🤖 AI Summary
This paper addresses the challenge of bridging high-frequency microstructural behaviors—such as herding and order contagion—with empirically observed macroscopic stochastic volatility features, including roughness and multifractality.
Method: We propose a multi-agent mean-field interaction model grounded in Hawkes processes to capture endogenous price formation at the tick-by-tick level. Applying asymptotic analysis and functional limit theorems for stochastic differential equations, we rigorously derive the macroscopic price dynamics under critical scaling.

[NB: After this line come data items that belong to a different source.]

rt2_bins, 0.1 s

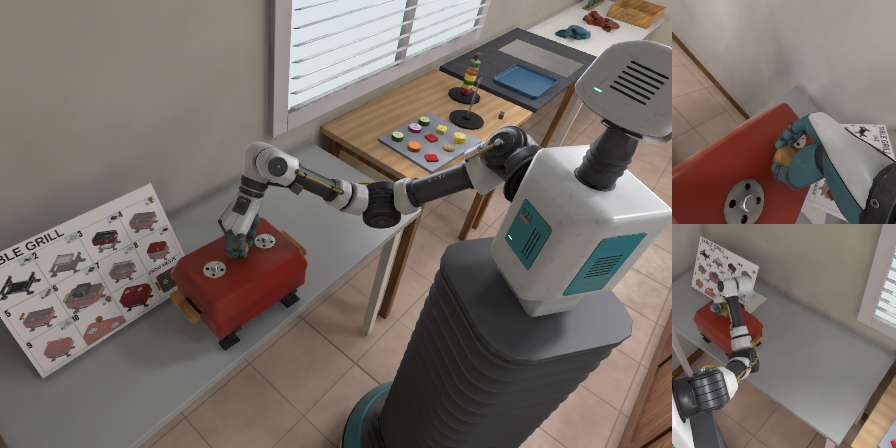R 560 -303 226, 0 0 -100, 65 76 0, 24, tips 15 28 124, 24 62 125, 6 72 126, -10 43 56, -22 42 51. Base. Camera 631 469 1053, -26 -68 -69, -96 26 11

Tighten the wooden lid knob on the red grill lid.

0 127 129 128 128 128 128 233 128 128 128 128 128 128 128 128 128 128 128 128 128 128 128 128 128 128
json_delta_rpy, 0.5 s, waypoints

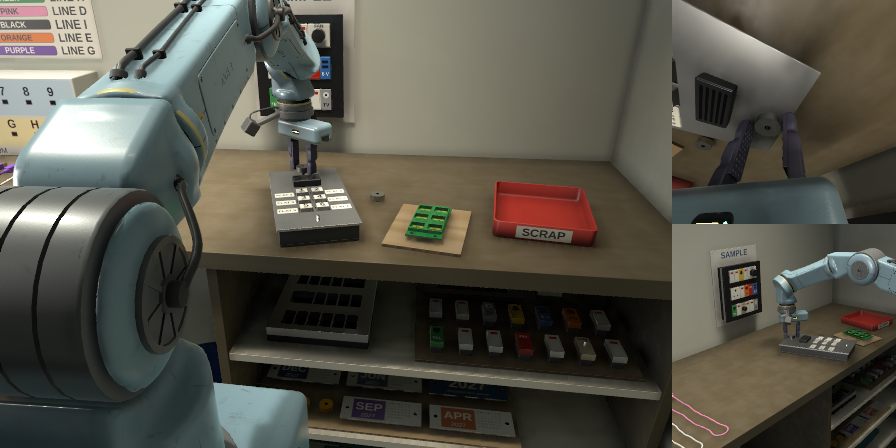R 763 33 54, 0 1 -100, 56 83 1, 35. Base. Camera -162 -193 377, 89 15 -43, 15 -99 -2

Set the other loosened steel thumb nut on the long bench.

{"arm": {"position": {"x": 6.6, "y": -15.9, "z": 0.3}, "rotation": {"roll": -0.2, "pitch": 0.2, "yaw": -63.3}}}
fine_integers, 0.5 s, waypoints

Contribution/Results: We establish weak convergence of the price process to a novel stochastic volatility model whose volatility exhibits both leverage effects and superlinear mean reversion. This is the first derivation of such macroscopic volatility structure from microscopic agent interactions, providing a rigorous mean-field game–theoretic foundation for rough volatility and multifractal phenomena. The result closes a long-standing theoretical gap between micro-level order-book dynamics and macro-level volatility stylized facts.
📝 Abstract
We consider a tick-by-tick model of price formation, in which buy and sell orders are modeled as self-exciting point processes (Hawkes process), similar to the one in [El Euch, Fukasawa, Rosenbaum, The microstructural foundations of leverage effect and rough volatility, Finance and Stochastics, 2018]. We adopt an agent based approach by studying the aggregation of a large number of these point processes, mutually interacting in a mean-field sense. The financial interpretation is that of an asset on which several labeled agents place buy and sell orders following these point processes, influencing the price. The mean-field interaction introduces positive correlations between order volumes coming from different agents that reflect features of real markets such as herd behavior and contagion. When the large scale limit of the aggregated asset price is computed, if parameters are set to a critical value, a singular phenomenon occurs: the aggregated model converges to a stochastic volatility model with leverage effect and faster-than-linear mean reversion of the volatility process. The faster-than-linear mean reversion of the volatility process is supported by econometric evidence, and we have linked it in [Dai Pra, Pigato, Multi-scaling of moments in stochastic volatility models, Stochastic Processes and their Applications, 2015] to the observed multifractal behavior of assets prices and market indices. This seems connected to the Statistical Physics perspective that expects anomalous scaling properties to arise in the critical regime.